Sunday, January 2, 2011

DNA binding sites 7

Continuing in the same vein as a number of recent posts (some links here), the Dropbox link below leads to my version of a site analysis program written in C. It's not very user friendly, for example, paths to the input files are hard-coded. A substantial part of the effort required went into ScoreList.c, which implements a function for constructing a list of scores from a list of nucleotide counts for each position, and a second function which reads such a score list in from disk.

The logic of the program was explained in the previous post. I won't spend much time explaining the details here.
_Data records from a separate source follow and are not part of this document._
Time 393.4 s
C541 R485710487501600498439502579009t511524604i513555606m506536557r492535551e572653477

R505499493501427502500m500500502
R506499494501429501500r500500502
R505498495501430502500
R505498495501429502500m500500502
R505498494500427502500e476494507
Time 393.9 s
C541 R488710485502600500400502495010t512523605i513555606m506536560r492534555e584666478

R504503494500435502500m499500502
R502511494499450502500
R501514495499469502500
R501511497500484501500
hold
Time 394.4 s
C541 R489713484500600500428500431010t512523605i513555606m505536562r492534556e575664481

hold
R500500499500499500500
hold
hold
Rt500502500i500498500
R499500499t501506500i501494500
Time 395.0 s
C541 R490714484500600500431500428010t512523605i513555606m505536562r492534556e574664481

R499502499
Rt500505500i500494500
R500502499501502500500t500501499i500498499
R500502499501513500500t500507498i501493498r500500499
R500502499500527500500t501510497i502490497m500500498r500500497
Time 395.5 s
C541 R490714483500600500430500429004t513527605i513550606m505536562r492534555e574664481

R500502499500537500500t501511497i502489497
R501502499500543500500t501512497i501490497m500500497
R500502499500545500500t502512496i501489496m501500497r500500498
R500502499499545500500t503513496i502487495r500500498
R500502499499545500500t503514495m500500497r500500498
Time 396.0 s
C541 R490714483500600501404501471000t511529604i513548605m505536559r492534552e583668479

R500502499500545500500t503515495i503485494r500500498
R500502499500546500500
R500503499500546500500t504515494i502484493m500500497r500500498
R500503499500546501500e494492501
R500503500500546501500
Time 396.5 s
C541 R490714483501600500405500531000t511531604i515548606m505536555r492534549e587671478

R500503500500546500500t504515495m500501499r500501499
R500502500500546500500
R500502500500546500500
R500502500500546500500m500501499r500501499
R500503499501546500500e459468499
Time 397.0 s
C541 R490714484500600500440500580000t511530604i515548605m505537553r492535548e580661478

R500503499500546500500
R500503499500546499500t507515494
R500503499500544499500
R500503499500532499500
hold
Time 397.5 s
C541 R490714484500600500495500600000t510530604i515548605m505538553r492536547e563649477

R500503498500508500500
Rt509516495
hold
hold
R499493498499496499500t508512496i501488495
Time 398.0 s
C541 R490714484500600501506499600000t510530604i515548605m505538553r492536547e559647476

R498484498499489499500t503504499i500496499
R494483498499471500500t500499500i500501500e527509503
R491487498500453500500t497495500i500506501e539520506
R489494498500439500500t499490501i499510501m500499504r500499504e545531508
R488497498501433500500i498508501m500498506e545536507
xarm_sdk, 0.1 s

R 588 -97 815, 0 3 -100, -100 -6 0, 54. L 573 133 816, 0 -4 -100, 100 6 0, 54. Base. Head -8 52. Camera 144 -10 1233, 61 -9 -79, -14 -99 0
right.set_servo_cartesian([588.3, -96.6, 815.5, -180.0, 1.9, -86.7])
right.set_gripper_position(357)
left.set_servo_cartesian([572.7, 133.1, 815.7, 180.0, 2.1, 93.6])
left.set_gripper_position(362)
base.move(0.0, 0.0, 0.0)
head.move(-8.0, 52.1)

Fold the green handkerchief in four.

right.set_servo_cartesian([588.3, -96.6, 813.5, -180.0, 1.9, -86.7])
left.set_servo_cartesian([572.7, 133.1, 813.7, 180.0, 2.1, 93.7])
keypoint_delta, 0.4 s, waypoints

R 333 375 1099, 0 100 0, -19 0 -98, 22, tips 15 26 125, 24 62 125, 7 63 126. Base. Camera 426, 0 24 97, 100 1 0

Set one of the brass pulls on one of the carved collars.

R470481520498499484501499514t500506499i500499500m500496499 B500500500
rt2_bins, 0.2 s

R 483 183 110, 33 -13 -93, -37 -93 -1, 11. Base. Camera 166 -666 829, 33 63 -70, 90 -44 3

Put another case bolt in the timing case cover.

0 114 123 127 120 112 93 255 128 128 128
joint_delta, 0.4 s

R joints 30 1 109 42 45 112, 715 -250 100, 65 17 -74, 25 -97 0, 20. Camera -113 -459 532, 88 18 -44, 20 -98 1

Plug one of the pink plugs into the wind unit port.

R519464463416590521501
Let's just say that if this blog has a motto it is: "learn by doing."

So... get in there and try writing your own version. If you get stuck, you can see how (or if) I handled the problem.

A few other notes: I tested the program by using a list of counts for crp sites obtained as described (here). The output shows the position, score and sequence of crp sites in the E. coli genome. The first few (threshold = 12) are:


$ ./test
18968 14.33 tattgtgaactatcgcaaagaa
42067 19.16 ttctgtgattggtatcacattt
42187 12.44 attggtgatccataaaacaata
49633 14.48 aagagtgacgtaaatcacactt
70157 15.02 aagtgtgacgccgtgcaaataa
141283 18.95 atgtgtgatcgtcatcacaatt
141663 12.43 tgatgtgaaaatcctcaaagat
184120 13.67 aattgtgcttattttagcattt
223495 13.60 ggatgtgaatcacttcacacaa
243785 12.34 atttctgacgttagtcatattt
268498 13.40 taatgtgaacatgatcaacgaa
281362 18.40 atatgtgatccagcttaaattt
304272 12.45 tgttgttattcactacacgttt
312539 17.25 ttttttgacatgtatcacaaat
365617 14.65 atgagtgagctaactcacatta
..

After implementing the algorithm (which handles the sequence one character at a time) I realized that it would be good to have the site sequence available at the time of printing (as shown above). This required remembering the current site's sequence, which I grafted onto the program at the very end. Luckily it didn't change the running time by much. I think now that while the circular linked list seemed like an elegant approach, it caused as many problems as it solved, and I probably wouldn't do it again.

You can tell just from looking at the patterns that we are getting good matches to the crp consensus [T/A]3TGTGAN6TCACA[T/A]3. Also, the last site is the lac 1 (lacZ) site---reversed. So I think it's working OK.

Finally, it runs in less than 2 seconds! That's a huge improvement on the previous time. Zipped files on Dropbox (here).